One possible reason for that, says Frank Smith, national coordinator of NEADS, is that students with disabilities report having less relevant work experience. To compensate, some students, like Mx. Lyons-MacFarlane, stay in school to get advanced degrees to compete in the job market.

The report also breaks down its findings into type of disability. Only 56 per cent of respondents with a physical disability found paid work after graduation, compared with 79 per cent of respondents with a visual disability. Mr. Chatoor says that specificity was an attempt to reflect the diversity within disabilities, to ensure that the data “reflects the lived experiences of people with all of those diverse types of experiences to make sure that we can develop more consistent and informed policy, because the meanings are different.”

Mx. Lyons-MacFarlane says those types of distinctions are well-meaning, but often unnecessary. They prefer to think of disability in terms of visible versus invisible, in part as a way to simplify things for everyone involved. “As soon as [the general public] see the stratification, [they think] ‘is it worth the time’?” Mx. Lyons-MacFarlane explains. “Invisible disabilities could then encompass those learning disabilities, mental health or autism, which is its own entity. Any sort of episodic disability.”
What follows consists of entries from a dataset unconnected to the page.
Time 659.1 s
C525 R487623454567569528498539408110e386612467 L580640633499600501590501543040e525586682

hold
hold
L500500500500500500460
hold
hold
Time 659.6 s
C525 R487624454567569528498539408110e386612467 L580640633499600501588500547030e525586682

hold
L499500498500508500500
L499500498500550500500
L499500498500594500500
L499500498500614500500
Mx. Lyons-MacFarlane also argues this could make the hiring process smoother for people with disabilities. Rather than detailing specific diagnoses and self-identifying with specific descriptors, people could just describe the accommodations they need.

Flawed baselines

According to Tanya Titchkosky, a professor of disability studies at the University of Toronto, the whole data set should be revamped. She says she’s frustrated with reports like this one, and previous iterations, that are based on flawed baselines of what “normal functioning” and “disabled functioning” look like. “The information itself is based on a really degrading, derogatory, unexamined conception of disability,” Dr. Titchkosky explains. She argues that while research like this is often well meaning, it can reinforce stereotypes and exclusionary policies, because the solutions proposed are still tailored to individual people, rather than a change in systemic or societal structures.
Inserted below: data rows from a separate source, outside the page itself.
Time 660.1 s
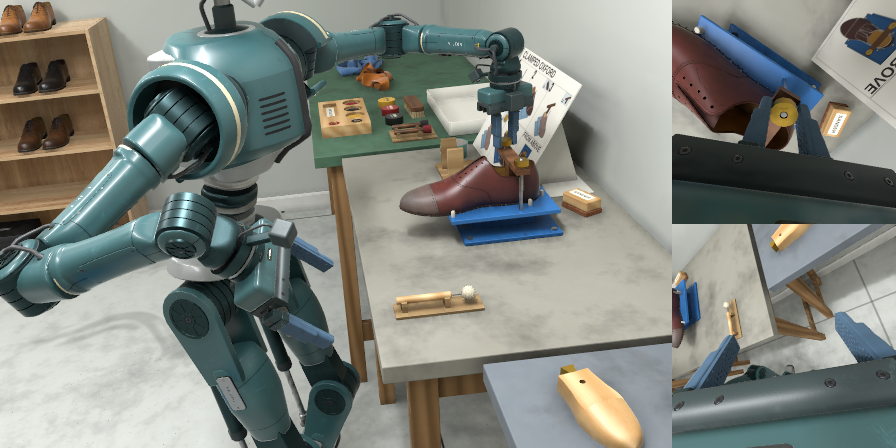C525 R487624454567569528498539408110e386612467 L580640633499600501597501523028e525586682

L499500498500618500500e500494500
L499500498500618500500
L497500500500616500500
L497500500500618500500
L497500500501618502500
“They start with a conception of disability as an inability to function normally for a human being, and then they locate that in parts of the body. And then they measure that lack of functionality,” Dr. Titchkosky says. “That makes disability into a medical or health issue, and takes it away from our social relations … we put it into the individual as a way to not consider ‘well, what are we doing within the classroom or on the street or in the transportation system? [What are we doing that] makes people with impairments disabled?’”

So what to do with these findings? Mr. Chatoor has a variety of recommendations in the report. Most important, he says, is that schools look critically at their own programs, and root out the gaps within. “How do we know what’s working and what’s working best? I think this sector would really benefit from knowing that.”

Mr. Chatoor also recommends implementing Universal Design in Learning — a learning framework that assumes barriers to activities are inherent in the environment and works to proactively overcome them — in developing course materials. Mx. Lyons-MacFarlane agrees that UDL should be practiced widely, even out of classroom. “It will serve to regulate job markets, to open doors … to allow people who are neurodivergent to come across as very capable.” However, Dr. Titchkosky doesn’t recommend using this research at all, arguing that any solution it proposes stems from a flawed premise.

The report adds that the COVID-19 pandemic has also significantly affected postsecondary students and institutions, and it’s not yet clear what the long-term impacts might be for students with disabilities. It notes there is a “particular urgency” in data collection that will inform future policy decisions.